Sampai suatu titik, aku sadar jalan yang kulalui ternyata tak
berujung. Kupikir, ketika dulu memutuskan untuk berhenti dan menemukan jalan
baru, adalah cara untuk melepaskan semua beban di kepala dan dada. Di jalan itu
aku menemukanmu.
“Kamu yang kucari selama ini” adalah panggilanku untukmu:
orang-orang yang barangkali adalah penampung tulang rusukku yang hilang. Tepat
satu setengah tahun lalu, aku memutuskan untuk memulai perjalanan pencarian
pertama kali dan tak terasa sampailah aku di sini.
Di titik ini, aku beristirahat sejenak. Rerumputan hijau terhampar
luas di sekelilingku. Angin menampar lembut wajahku. Udara segar mulai memeluk
tubuhku. Rasa lelah terusir tanpa permisi. Pertanyaan mulai hadir di benakku:
Benarkah jalan ini yang harus
kulalui? Benarkah di suatu titik di depan sana, aku akan menemukanmu?
Aku lelah melahirkan kata-kata yang takpernah sampai kepadamu. Aku
lelah saat orang-orang menilaiku beragam cara hanya karena aku terus berusaha
mencarimu. Kupikir, kamu adalah bagian dari masa lalu. Tujuh tahun aku menunggu
untuk seseorang di seberang pulau, dua tahun aku menunggu seseorang lain di
kelas yang sama denganku. Tapi ternyata, mereka bukan kamu.

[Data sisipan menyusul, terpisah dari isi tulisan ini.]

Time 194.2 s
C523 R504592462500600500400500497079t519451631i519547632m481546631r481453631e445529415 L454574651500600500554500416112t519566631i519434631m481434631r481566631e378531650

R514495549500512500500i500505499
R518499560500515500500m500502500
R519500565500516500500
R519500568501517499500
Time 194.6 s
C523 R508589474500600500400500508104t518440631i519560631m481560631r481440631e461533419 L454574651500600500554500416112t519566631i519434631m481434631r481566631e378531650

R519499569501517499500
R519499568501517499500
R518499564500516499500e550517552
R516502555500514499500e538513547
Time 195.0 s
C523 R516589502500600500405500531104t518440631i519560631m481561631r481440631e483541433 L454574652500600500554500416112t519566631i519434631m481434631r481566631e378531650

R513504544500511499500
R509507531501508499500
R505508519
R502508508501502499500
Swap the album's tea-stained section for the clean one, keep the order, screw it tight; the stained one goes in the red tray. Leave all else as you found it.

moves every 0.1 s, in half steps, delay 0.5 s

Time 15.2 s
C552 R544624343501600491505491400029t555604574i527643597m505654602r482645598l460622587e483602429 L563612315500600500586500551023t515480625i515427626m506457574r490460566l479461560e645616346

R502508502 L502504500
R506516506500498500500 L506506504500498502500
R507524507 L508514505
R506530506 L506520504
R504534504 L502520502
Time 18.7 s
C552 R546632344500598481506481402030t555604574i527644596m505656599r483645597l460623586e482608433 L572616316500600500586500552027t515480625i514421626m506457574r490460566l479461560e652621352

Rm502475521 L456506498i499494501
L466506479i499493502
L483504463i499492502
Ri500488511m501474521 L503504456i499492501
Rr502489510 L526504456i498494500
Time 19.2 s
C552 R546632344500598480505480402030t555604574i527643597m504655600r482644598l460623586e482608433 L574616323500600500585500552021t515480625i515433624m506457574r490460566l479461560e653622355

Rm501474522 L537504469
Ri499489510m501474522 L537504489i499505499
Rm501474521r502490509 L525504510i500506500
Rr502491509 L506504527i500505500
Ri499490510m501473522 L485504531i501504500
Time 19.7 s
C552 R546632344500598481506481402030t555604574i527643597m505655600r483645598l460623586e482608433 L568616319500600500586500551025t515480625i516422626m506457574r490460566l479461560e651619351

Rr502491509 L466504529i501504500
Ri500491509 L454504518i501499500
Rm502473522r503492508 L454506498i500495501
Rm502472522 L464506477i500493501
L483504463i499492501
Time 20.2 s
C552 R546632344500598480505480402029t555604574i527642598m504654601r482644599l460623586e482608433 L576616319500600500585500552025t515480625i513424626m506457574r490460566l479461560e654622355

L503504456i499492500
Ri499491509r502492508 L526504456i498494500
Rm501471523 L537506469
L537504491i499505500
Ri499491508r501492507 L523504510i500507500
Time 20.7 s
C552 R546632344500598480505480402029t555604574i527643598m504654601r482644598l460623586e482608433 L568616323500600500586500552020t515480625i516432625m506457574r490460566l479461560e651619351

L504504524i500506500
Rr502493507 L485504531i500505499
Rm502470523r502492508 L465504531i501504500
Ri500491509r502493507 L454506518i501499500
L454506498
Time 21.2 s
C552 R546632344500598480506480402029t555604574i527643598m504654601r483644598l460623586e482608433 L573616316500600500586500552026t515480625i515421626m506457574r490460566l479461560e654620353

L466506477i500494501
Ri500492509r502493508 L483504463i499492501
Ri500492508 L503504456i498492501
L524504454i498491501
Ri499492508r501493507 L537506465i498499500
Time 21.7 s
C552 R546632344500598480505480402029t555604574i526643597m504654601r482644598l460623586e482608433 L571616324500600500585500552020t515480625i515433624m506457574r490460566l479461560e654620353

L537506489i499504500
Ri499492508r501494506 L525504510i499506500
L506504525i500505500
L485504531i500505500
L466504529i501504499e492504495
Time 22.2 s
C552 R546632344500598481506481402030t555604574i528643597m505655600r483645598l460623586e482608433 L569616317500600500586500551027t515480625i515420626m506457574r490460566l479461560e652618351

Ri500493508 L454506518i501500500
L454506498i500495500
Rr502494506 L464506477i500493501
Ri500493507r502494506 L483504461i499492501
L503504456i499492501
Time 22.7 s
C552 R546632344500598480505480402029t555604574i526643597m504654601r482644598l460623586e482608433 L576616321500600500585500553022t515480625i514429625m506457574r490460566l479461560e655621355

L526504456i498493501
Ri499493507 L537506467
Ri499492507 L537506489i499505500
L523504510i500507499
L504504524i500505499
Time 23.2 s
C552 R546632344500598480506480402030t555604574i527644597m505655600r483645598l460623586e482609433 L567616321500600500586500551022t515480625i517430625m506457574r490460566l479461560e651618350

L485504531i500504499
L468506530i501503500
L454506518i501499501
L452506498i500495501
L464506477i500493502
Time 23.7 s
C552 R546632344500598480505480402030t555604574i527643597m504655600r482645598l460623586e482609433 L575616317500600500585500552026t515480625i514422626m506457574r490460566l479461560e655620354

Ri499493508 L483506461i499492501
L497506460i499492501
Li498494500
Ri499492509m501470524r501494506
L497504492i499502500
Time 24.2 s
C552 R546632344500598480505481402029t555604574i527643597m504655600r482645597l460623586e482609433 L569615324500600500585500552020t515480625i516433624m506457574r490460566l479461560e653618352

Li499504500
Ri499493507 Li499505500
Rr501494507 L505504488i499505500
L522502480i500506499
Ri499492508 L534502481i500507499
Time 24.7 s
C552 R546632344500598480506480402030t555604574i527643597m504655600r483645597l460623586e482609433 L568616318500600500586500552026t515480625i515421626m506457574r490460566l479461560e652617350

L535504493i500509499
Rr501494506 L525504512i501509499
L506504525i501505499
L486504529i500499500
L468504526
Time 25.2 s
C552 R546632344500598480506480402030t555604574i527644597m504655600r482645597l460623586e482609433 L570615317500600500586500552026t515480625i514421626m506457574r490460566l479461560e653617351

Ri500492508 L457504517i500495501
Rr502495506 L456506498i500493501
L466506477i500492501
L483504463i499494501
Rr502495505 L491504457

Sampai detik ini, aku terus percaya bahwa jalan ini tidak salah.
Percaya bahwa aku bisa bertahan. Dan benar, aku terus mencoba dengan segenap
sesak yang deras di dalam dada. Dengan air mata yang tenang di dalam segara
rasa. Demi menemukanmu, aku rela dipandang sebelah mata. Ditertawai dari
belakang, dan dihujani oleh hal-hal yang diharapkan bisa membunuh semangatku
untuk menemukanmu.
Sampai suatu titik, aku kembali bangkit dari rehat sejenak dan
memutuskan untuk memulai kembali perjalanan. Sampai suatu titik aku dipaksa
berhenti dan memilih tak peduli.
Sampai suatu tiitk nanti, aku akan menemukanmu.